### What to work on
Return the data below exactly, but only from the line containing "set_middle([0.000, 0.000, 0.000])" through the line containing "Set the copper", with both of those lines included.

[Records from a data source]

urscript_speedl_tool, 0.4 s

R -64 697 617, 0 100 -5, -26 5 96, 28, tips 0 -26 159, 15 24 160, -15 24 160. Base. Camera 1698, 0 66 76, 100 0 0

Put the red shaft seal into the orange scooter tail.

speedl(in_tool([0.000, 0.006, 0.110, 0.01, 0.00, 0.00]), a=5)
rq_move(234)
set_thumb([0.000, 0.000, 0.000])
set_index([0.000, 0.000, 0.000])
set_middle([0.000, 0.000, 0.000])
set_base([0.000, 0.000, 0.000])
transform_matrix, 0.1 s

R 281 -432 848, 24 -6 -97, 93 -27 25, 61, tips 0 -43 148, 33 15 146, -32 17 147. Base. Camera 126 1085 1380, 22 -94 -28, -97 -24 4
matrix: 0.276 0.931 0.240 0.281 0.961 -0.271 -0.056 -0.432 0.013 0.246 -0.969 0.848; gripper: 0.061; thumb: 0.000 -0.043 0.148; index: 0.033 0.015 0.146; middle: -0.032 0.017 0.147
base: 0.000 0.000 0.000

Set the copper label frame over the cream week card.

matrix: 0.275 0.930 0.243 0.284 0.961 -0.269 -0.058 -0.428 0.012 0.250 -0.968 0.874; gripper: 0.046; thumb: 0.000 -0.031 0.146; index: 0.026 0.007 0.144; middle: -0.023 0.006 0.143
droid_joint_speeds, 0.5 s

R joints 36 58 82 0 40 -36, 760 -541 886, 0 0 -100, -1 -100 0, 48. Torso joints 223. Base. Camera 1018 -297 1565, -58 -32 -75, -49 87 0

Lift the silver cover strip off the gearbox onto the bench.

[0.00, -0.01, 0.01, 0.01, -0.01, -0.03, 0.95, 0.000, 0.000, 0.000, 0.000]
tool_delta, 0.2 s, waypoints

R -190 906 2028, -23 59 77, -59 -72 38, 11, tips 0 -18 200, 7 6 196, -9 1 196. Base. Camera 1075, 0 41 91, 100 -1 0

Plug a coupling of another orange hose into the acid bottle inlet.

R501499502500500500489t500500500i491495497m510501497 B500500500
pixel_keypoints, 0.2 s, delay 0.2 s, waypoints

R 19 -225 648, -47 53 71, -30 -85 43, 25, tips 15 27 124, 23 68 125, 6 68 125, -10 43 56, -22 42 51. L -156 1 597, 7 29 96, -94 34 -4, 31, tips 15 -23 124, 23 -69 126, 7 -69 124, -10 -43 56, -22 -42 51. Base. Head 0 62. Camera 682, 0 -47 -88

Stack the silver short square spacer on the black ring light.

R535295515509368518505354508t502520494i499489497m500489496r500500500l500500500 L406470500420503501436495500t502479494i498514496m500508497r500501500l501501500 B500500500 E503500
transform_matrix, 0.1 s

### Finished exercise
set_middle([0.000, 0.000, 0.000])
set_base([0.000, 0.000, 0.000])
transform_matrix, 0.1 s

R 281 -432 848, 24 -6 -97, 93 -27 25, 61, tips 0 -43 148, 33 15 146, -32 17 147. Base. Camera 126 1085 1380, 22 -94 -28, -97 -24 4
matrix: 0.276 0.931 0.240 0.281 0.961 -0.271 -0.056 -0.432 0.013 0.246 -0.969 0.848; gripper: 0.061; thumb: 0.000 -0.043 0.148; index: 0.033 0.015 0.146; middle: -0.032 0.017 0.147
base: 0.000 0.000 0.000

Set the copper label frame over the cream week card.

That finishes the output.